Upon returning home from the Athens marathons, one of the first things I did was get out my calendar and start counting back 18 weeks from October 18th. In other words, when would training officially begin for the Columbus Marathon. I came up with a date in mid June. It was the beginning of April and in order to start Higdon's Intermediate 2 training schedule, he recommended that the runner "be able to run 8 miles comfortably". Ok, I had some work to do. I had just nearly gone into cardiac arrest running 2.5 in Athens. BUT, the good news for runners (news that I'm clinging tightly to these days), is that your body has a "memory". Sure, you may have been out for a while, but you should be able to build your mileage base much quicker than a true beginner. So I began to build. Running just a bit further each time out. I was pretty amazed how quickly I reached the 8 mile point. As a matter of fact, I had a few weekends of doing an 8 mile run comfortably prior to the beginning of training. Mid June arrived and I began my "official" training schedule. I was insanely scientific about it all. After each run, I would rush home and plug in my Garmin USB cord to the computer. Up would pop all my running stats.... average pace, distance, fastest pace, slowest pace, elevation, blah, blah, blah.... Little did I know how much that freakish insanity would work against me. I'm not saying it's not for everyone, I'm saying at the time, it wasn't for me... but I didn't know it.... Hey, I hear Jamie. He is late today... 4:48 and I missed yelling at him. I'll do it tomorrow. Do you think I have ADHD?

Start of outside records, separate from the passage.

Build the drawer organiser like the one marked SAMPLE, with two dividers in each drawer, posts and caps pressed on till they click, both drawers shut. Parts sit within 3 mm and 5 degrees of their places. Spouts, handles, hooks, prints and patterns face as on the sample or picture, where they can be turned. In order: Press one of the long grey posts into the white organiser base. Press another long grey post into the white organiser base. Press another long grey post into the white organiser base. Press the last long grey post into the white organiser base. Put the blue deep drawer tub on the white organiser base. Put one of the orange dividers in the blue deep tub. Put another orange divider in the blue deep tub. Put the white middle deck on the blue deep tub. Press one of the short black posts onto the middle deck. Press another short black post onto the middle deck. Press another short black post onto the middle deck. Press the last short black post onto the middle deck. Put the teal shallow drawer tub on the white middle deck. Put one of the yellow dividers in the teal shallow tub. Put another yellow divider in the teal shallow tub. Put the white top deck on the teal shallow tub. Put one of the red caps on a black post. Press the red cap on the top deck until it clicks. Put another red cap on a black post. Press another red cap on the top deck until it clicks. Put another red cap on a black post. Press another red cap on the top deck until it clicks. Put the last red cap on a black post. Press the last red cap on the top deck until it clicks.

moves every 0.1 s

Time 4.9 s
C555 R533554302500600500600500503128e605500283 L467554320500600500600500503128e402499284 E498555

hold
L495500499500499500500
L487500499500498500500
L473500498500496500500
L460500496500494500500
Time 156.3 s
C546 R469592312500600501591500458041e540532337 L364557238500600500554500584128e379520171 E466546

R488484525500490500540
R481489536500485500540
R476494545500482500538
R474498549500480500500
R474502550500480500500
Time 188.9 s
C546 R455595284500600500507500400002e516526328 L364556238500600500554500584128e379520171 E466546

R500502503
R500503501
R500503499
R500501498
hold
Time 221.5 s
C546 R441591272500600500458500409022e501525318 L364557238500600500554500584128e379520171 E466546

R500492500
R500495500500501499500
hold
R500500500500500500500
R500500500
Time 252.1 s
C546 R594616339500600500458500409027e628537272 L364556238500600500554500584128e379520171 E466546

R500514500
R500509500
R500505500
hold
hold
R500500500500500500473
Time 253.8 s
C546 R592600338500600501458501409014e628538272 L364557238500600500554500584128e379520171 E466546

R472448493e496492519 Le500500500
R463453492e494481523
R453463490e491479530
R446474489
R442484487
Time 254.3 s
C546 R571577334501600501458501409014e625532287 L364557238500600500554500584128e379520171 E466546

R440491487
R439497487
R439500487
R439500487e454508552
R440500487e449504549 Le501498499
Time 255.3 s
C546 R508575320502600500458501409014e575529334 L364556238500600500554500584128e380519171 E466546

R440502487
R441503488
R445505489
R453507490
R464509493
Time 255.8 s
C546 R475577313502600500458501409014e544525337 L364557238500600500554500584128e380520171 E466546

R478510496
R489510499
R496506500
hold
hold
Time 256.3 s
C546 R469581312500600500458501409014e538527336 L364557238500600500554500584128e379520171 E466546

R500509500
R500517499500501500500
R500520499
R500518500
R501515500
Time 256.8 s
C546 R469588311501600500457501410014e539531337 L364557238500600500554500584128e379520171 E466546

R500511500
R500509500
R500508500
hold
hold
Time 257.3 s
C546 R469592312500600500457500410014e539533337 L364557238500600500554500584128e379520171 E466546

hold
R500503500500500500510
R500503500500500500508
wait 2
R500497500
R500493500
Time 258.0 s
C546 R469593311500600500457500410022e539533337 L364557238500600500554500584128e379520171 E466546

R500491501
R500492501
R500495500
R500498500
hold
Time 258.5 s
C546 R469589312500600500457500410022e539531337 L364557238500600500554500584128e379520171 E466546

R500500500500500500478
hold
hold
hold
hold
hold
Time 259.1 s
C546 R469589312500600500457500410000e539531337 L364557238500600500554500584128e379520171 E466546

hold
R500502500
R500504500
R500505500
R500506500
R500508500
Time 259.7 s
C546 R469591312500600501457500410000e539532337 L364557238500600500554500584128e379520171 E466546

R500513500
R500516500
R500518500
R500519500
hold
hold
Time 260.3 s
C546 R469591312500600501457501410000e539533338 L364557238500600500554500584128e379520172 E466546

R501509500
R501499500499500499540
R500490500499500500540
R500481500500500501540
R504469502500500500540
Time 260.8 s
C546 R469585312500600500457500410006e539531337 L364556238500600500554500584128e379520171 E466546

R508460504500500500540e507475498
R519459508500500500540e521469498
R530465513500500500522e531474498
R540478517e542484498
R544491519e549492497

I plowed through training without hip issues. One Sunday, my brother Jack, also a runner (a freakishly long distance runner...) invited me to come along and run with his group, the Westside Running Club. They would meet for their typical Sunday 7ish mile run and Jack and I would continue to complete my scheduled 16 miler. This was a welcomed invitation. With Sarah not doing as much distance (she was still running, but had also started getting out more on her bike), I was doing most of my running alone. I don't mind running alone. There are days when I prefer it. Days when I have a lot to think about or a lot of praying to do. But the long runs were always hard for me to do alone. I had not built "mental endurance" quite yet and that made for some very rough long runs. That particular Sunday, I got to the designated meeting place before Jack arrived. I was shocked by the number of runners convening for this run. Was there a race or something I didn't know about? No, this was just their Sunday running group. Man, how freaking cool was this! I hopped out of my car and looked around. Immediately, someone came up to me and introduced himself. I explained that I was Jack's sister and that I was joining them and then continuing on to finish out my long run. With that, I started "jogging" around the parking lot with all the other runners who were warming up. Another new concept to me... the warm-up. With that jog, followed many more eager, friendly introductions from the other runners. I instantly felt at ease and accepted. Jack arrived and we took off. I kind of realized the value of the warm-up. I was, well... warmed-up. The first couple of miles were easy. Then we entered what I like to call "hill-ville".. JEEEZUSS! Suddenly I was freaking out. Who were these hill happy freaks and don't they know I have an additional 9 miles to run? I am not supposed to be running this pace. Why aren't they slowing down for me. Damn, now I am in the back and why the hell isn't my brother back here with me? What a jerk!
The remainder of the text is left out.